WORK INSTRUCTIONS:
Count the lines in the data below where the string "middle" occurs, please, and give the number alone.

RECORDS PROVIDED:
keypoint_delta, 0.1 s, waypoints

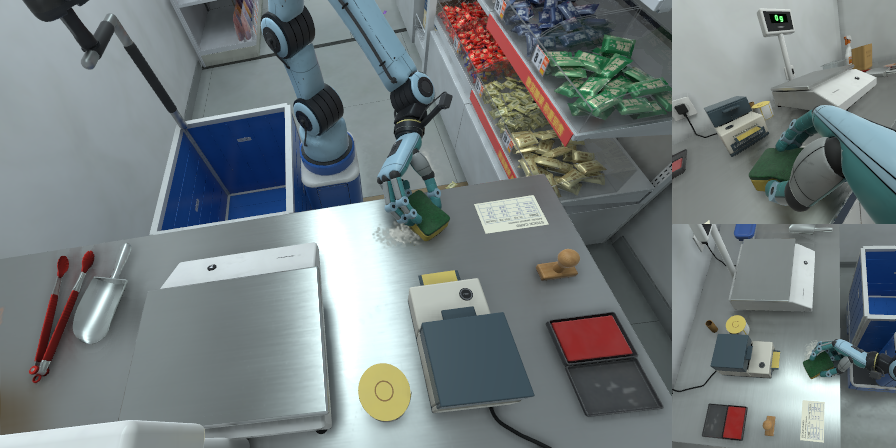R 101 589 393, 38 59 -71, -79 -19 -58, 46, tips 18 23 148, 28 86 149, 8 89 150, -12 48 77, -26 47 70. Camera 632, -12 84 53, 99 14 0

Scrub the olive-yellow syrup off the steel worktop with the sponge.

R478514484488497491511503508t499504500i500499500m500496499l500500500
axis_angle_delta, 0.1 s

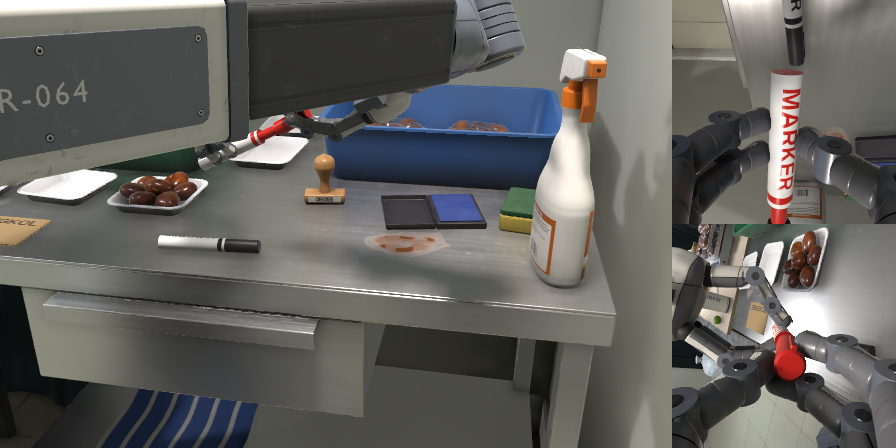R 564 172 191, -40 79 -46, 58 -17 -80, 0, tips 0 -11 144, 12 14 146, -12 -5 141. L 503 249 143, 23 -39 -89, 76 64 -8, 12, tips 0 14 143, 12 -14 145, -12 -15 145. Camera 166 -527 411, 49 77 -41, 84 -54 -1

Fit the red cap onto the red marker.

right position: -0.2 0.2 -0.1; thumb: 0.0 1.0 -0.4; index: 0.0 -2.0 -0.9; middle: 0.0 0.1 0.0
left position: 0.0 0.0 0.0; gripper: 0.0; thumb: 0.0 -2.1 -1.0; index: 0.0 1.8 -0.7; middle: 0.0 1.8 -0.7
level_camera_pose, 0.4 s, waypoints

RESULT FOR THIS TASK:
2